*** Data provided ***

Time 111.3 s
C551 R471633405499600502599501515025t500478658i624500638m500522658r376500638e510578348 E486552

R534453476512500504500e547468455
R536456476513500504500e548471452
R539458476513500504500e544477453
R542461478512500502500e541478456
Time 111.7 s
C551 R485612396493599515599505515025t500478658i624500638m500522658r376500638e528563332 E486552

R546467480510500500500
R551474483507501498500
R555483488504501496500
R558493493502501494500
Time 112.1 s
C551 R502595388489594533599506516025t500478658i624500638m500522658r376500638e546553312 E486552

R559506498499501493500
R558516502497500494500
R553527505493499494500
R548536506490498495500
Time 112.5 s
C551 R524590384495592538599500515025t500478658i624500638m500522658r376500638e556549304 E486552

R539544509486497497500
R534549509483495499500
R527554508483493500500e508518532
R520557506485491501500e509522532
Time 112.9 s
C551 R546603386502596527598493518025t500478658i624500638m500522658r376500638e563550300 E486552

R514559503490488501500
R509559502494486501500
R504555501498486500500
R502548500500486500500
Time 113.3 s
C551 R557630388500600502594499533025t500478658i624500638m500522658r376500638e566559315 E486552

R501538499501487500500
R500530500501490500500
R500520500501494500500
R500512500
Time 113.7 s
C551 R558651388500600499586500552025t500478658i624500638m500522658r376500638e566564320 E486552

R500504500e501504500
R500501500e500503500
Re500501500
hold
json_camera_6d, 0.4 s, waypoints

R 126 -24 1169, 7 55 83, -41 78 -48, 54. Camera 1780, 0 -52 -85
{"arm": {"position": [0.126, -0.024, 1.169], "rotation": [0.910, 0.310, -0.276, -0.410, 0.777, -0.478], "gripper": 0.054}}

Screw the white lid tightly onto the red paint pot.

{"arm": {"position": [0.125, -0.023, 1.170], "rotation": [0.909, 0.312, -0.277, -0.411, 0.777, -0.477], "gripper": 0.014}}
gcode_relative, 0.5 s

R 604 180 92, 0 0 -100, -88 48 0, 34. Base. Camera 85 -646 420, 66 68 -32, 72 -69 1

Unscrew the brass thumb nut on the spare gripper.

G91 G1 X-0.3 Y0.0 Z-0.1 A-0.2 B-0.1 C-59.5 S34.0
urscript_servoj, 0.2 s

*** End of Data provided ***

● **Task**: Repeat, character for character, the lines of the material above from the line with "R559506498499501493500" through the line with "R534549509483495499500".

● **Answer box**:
R559506498499501493500
R558516502497500494500
R553527505493499494500
R548536506490498495500
Time 112.5 s
C551 R524590384495592538599500515025t500478658i624500638m500522658r376500638e556549304 E486552

R539544509486497497500
R534549509483495499500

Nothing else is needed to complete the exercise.